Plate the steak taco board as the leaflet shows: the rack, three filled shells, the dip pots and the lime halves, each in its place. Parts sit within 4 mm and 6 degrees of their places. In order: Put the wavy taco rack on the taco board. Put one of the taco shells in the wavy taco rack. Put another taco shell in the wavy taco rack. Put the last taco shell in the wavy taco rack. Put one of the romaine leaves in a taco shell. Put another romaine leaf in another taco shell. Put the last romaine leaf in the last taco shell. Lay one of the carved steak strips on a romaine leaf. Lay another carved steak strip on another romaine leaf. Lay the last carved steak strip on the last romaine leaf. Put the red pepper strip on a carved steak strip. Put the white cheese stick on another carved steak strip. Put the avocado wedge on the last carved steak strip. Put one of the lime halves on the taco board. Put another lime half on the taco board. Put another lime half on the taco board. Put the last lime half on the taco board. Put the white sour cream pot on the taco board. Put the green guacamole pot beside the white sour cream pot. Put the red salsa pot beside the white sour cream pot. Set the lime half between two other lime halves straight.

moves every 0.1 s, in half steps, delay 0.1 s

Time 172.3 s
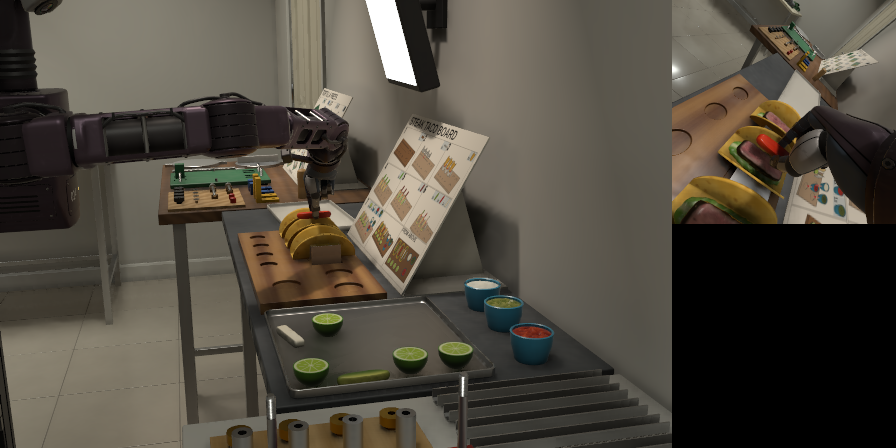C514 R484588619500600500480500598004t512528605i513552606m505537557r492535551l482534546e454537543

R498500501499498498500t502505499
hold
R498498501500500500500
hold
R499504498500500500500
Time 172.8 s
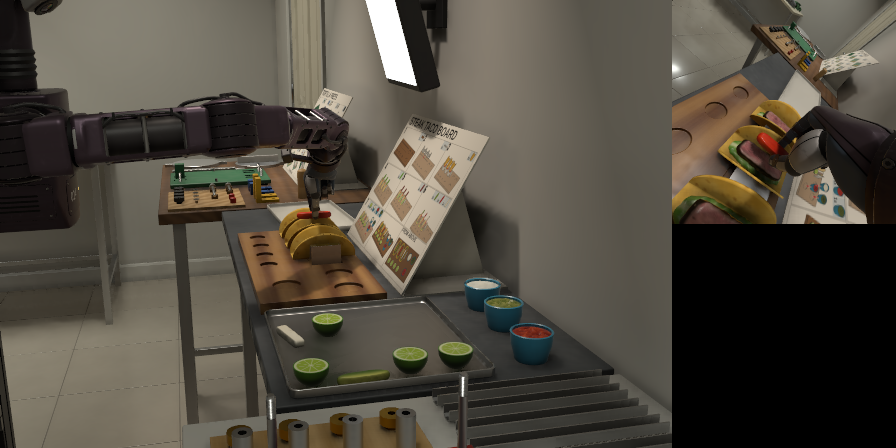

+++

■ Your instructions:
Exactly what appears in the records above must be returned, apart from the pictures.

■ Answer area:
Plate the steak taco board as the leaflet shows: the rack, three filled shells, the dip pots and the lime halves, each in its place. Parts sit within 4 mm and 6 degrees of their places. In order: Put the wavy taco rack on the taco board. Put one of the taco shells in the wavy taco rack. Put another taco shell in the wavy taco rack. Put the last taco shell in the wavy taco rack. Put one of the romaine leaves in a taco shell. Put another romaine leaf in another taco shell. Put the last romaine leaf in the last taco shell. Lay one of the carved steak strips on a romaine leaf. Lay another carved steak strip on another romaine leaf. Lay the last carved steak strip on the last romaine leaf. Put the red pepper strip on a carved steak strip. Put the white cheese stick on another carved steak strip. Put the avocado wedge on the last carved steak strip. Put one of the lime halves on the taco board. Put another lime half on the taco board. Put another lime half on the taco board. Put the last lime half on the taco board. Put the white sour cream pot on the taco board. Put the green guacamole pot beside the white sour cream pot. Put the red salsa pot beside the white sour cream pot. Set the lime half between two other lime halves straight.

moves every 0.1 s, in half steps, delay 0.1 s

Time 172.3 s
C514 R484588619500600500480500598004t512528605i513552606m505537557r492535551l482534546e454537543

R498500501499498498500t502505499
hold
R498498501500500500500
hold
R499504498500500500500
Time 172.8 s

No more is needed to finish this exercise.